Depan Wakil Menteri, Wabup Minta Pemerintah Pusat Serius Dorong Legalitas Kratom

pena iklan pena iklan

Wakil Menteri Lingkungan Hidup dan Kehutanan Alue Dohong (pakai rompi) saat meninjau ke gudang Kratom di Kecamatan Kalis Kabupaten Kapuas Hulu, Selasa (17/11)

Penakapuas.com - Wakil Menteri Lingkungan Hidup dan Kehutanan RI Alue Dohong melakukan kunjungan kerja ke Kabupaten Kapuas Hulu melihat potensi alam di Bumi Uncak Kapuas salah satunya Kratom.
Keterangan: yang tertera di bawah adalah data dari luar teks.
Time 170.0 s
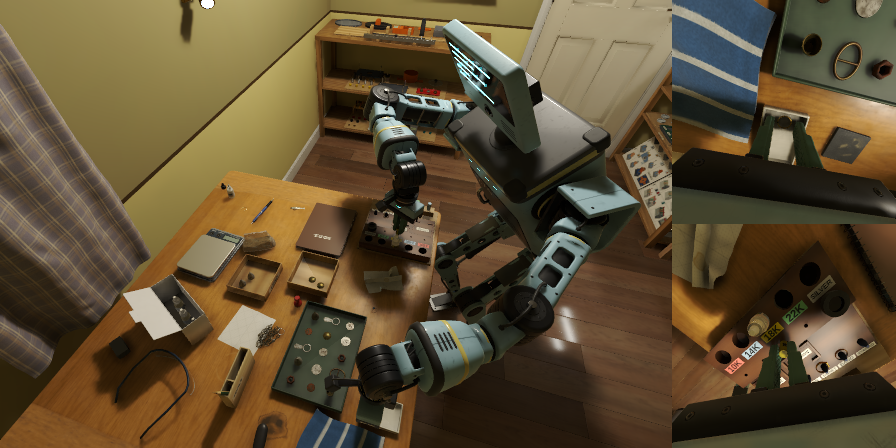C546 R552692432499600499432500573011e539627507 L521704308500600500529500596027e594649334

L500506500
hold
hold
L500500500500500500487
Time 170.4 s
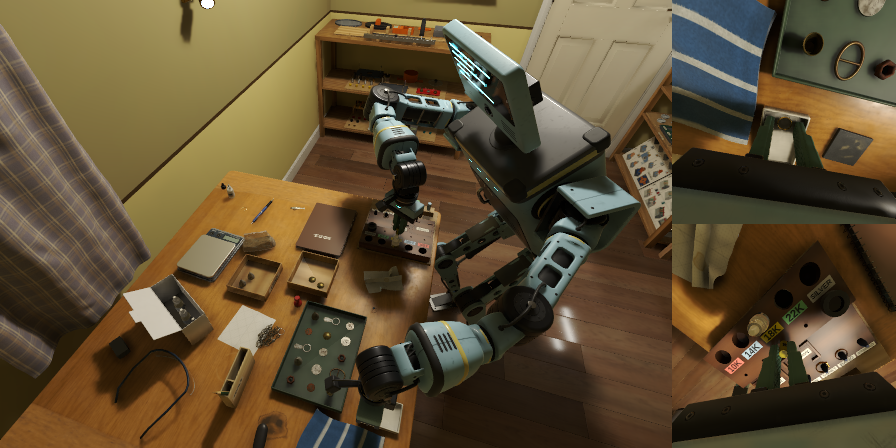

Dengan didampingi Wakil Bupati Kapuas Hulu Antonius L Ain Pamero, Wakil Menteri LHK tersebut melihat langsung ke salah satu pabrik Kratom milik satu pengusaha Kapuas Hulu Ilham Hamid di Kecamatan Kalis Kabupaten Kapuas Hulu, Selasa (17/11).

Didepan Wakil Menteri LHK, Wakil Bupati Kapuas Hulu Antonius L Ain Pamero meminta pemerintah pusat untuk serius mendorong tanaman Kratom segera legalitas secara hukum.

"Sampai saat ini belum ada legalitas terkait Kratom bahkan sempat menjadi polemik karena dianggap masuk dalam Narkotika," katanya disela - sela kunjungan Wamen LHK ke gudang Kratom di Kalis.


Wakil Bupati Kapuas Hulu Antonius L Ain Pamero saat menyerahkan sampel Kratom kepada Kementrian Lingkungan Hidup dan Kehutanan RI, Selasa (17/11)

Wabup mengatakan, saat ini memang harus ada penelitian agar ada kepastian dan kejelasan untuk masyarakat Kapuas Hulu. Menurutnya tanaman Kratom memiliki nilai ekonomis bagi masyarakat Kapuas Hulu sejak Tahun 2006. Untuk saat ini rata-rata produksi 600 ton/bulan  yang dibudidayakan masyarakat dan di jual ke luar negeri.  

"Petani karet sudah beralih ke tanaman Kratom karena memang memiliki nilai jual dan menopang ekonomi masyarakat," ucap Antonius.

Sementara itu Wakil Menteri Lingkungan Hidup dan Kehutanan (Wamen LHK) Alue Dohong mengatakan tanaman Kratom merupakan tanaman endemik yang tumbuh di hutan Kapuas Hulu Kalimantan Barat dan memiliki nilai ekonomis bagi masyarakat, sehingga perlu adanya kajian secara detail untuk legalitas tanaman tersebut.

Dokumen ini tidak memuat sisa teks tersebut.